How can the Orthodox be one church when they have no one Vicar of Christ on earth that unites them all as one?
Why would the Orthodox subscribe to a Roman Catholic idea like their Patriarch(s) being the “Vicar of Christ” in the first place?
Can you define what you mean by “it is really one Church”? How is this visible on earth?
Why would you assume that it’s any less visible than in your church? I am not even a member of Schism Hater’s communion, but I’d be willing to wager dollars to donuts that they probably commemorate their Patriarchs (plural) at every liturgy, and that when someone from within the communion shows up to a church other than the particular one into which they were baptized (e.g., a Russian at an Antiochian parish or something like that), they all share the same cup. So I don’t see the point of this kind of questioning. In fact, in my 5-6 years in the RCC, I don’t remember any Patriarch of the Eastern churches being mentioned at all, while at the Ruthenian liturgy I attended, they definitely mentioned then-Pope Benedict (as is the case in the older recordings of the Maronite liturgy that I have, where they mention the Pope of Rome, as well as their own Patriarch). So from where I’m sitting it looks like the Orthodox are a bit balanced in their conception of unity than you guys are, since again, what makes us united is that we are in union with one another (EO with EO and OO with OO, of course), not that we are all under a particular bishop whose church and leadership largely doesn’t care about us. (The current RC Pope being something of an exception, I suppose, given the apparently role that the Greek Catholics had in his formation, but we’ll see if this has any practical effect on how things are. I kinda doubt it will.)

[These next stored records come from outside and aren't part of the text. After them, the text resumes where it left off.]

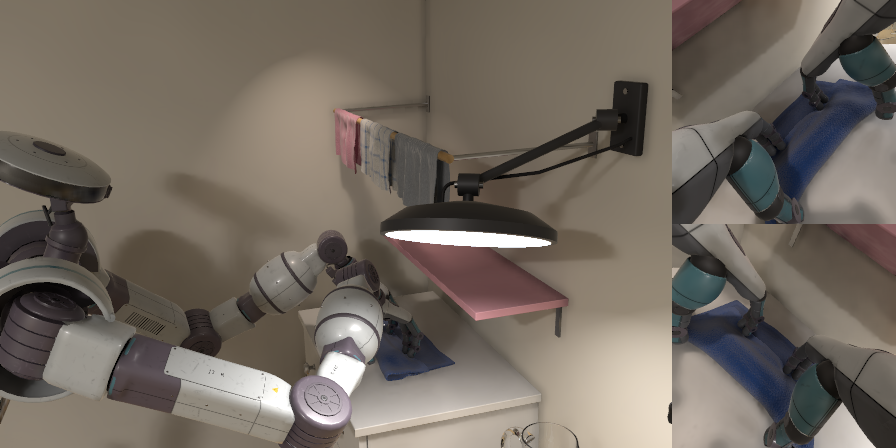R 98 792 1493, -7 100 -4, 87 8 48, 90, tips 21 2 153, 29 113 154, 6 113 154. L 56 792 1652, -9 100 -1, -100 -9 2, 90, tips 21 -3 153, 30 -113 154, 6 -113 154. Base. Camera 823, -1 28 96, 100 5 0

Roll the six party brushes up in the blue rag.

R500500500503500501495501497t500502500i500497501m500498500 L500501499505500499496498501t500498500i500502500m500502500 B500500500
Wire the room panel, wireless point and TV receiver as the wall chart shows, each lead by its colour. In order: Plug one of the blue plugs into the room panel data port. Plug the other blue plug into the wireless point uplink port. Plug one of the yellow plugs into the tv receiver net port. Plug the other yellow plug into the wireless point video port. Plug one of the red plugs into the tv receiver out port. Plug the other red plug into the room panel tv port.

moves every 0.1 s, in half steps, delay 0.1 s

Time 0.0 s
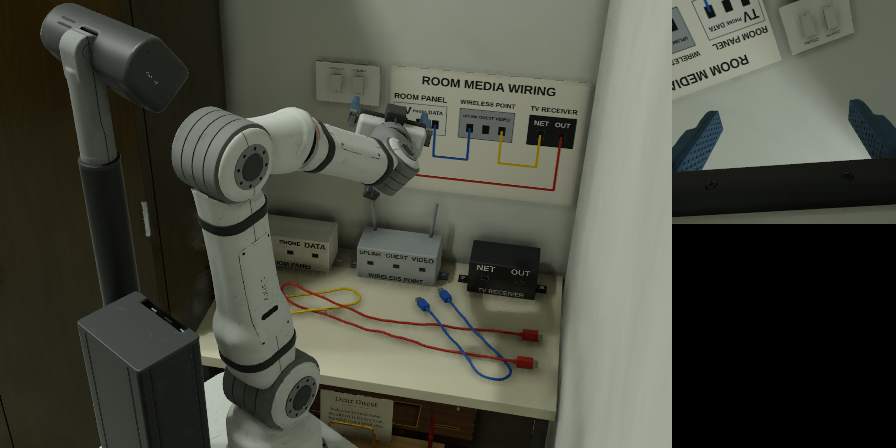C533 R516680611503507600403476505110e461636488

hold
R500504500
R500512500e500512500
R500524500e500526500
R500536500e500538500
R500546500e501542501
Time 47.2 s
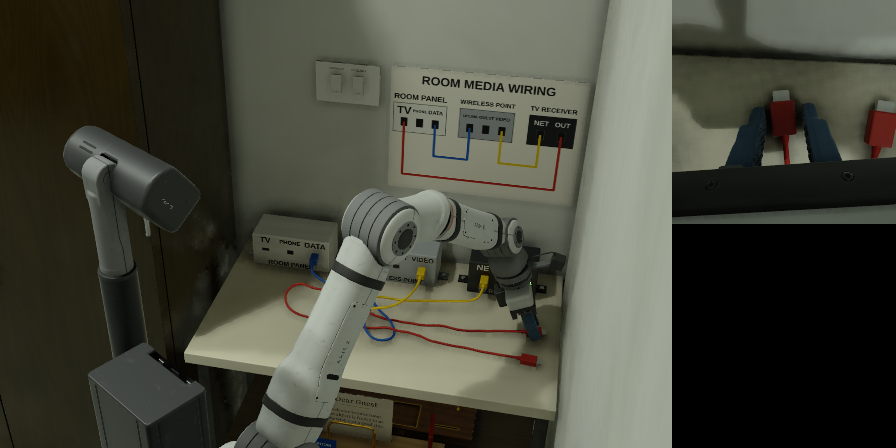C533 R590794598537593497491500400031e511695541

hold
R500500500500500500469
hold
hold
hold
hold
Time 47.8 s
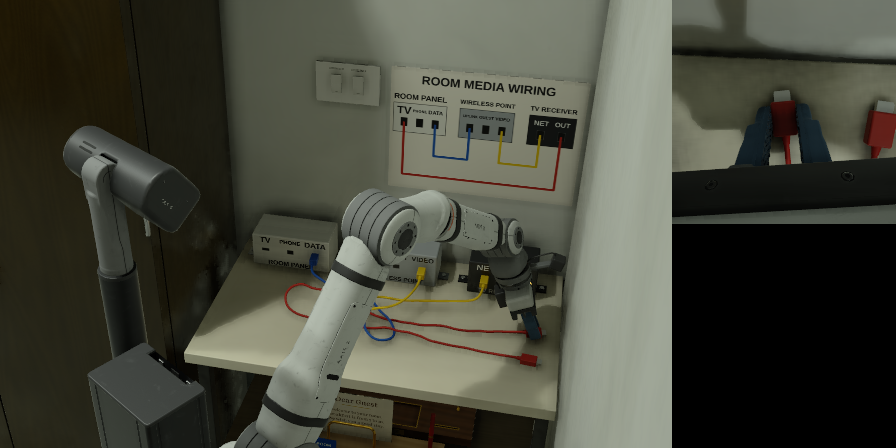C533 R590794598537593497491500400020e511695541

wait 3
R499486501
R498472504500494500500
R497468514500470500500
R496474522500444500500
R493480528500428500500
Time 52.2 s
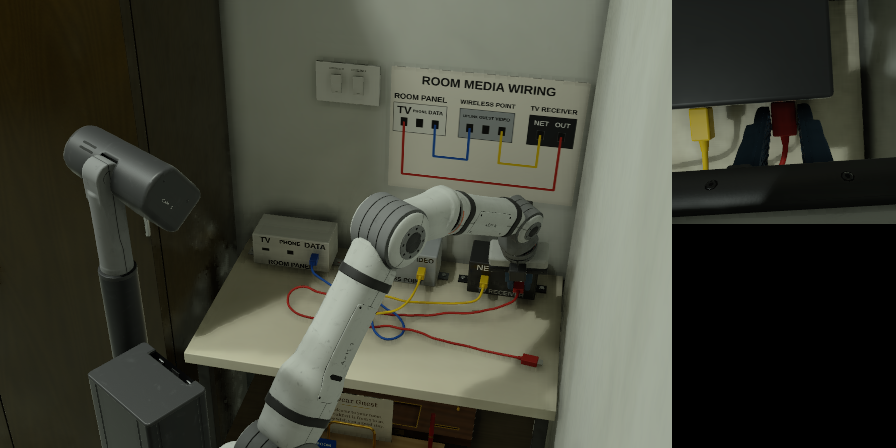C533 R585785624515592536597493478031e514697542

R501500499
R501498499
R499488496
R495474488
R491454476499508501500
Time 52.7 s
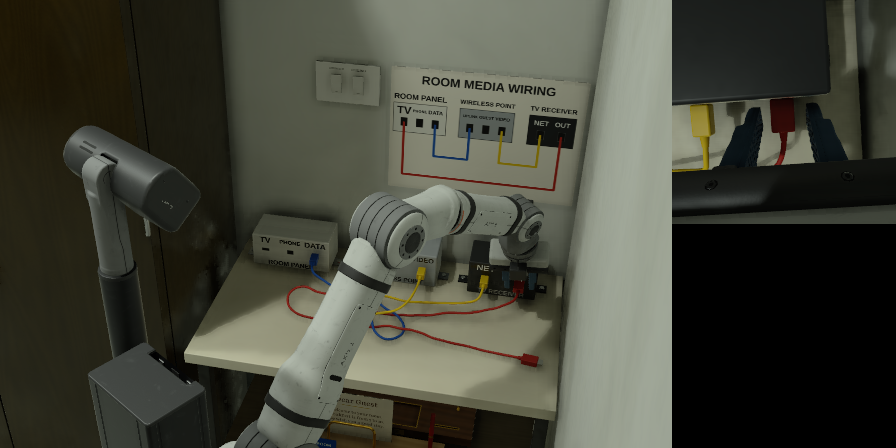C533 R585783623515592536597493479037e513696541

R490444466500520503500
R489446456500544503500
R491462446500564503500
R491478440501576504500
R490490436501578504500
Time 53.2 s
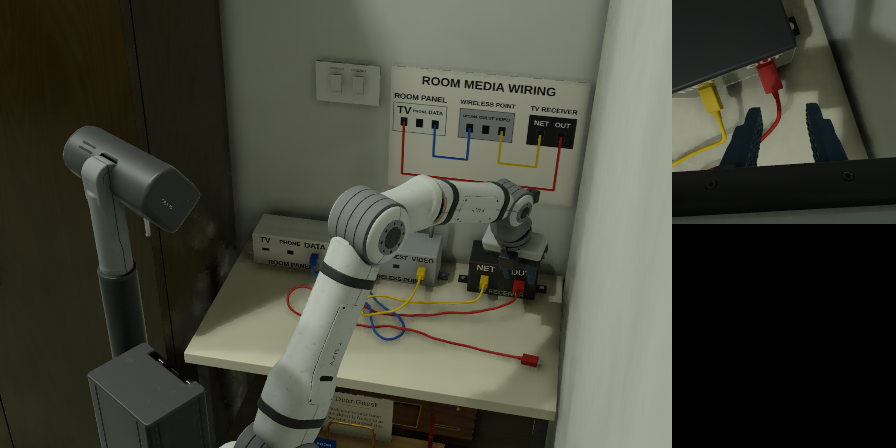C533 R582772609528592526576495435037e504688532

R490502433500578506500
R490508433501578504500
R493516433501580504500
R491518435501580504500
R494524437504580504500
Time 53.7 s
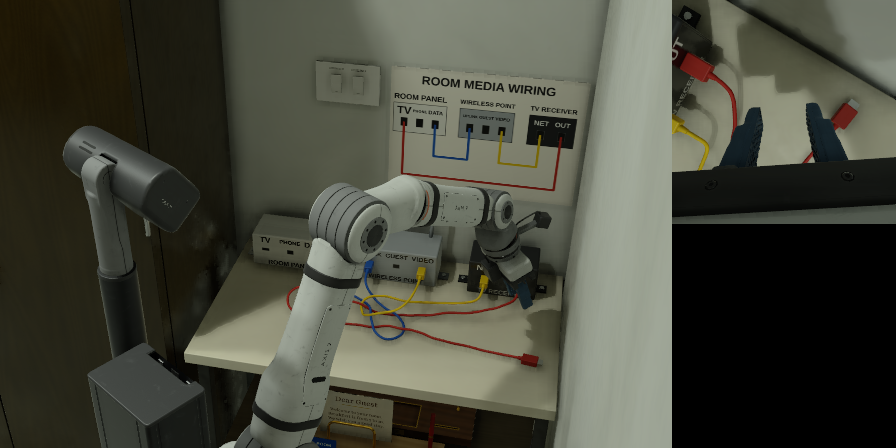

Because the Orthodox church’s are all independent of another, some Orthodox churches accept contraception and divorce, while other Orthodox churches hold to the Pope’s line of teaching on contraception and divorce by not allowing the practice.
Such things are largely considered pastoral matters, and hence governed by economia. That you see this as “some churches agree with the Pope but others don’t” just shows how unhelpful your Rome-centric ecclesiology is to actually understanding the answers Schism Hater might give you. That’s pretty funny in a conversation about why we aren’t in union with Rome. Many RCs seem to believe that this is stubbornness and an accompanying inability to see how good you guys have it, what a great benefit to unity it is to all be with the Roman Pope, etc. You only focus on what you have and how we fit into it according to you, and are completely unable to grasp how things can work differently without Rome being in the picture.
You see we don’t have that kind of freedom in the Western Church to believe independently apart from our unity to the head who is Christ.
Be sure to pass that message on to your own. I know there are plenty who need to hear it.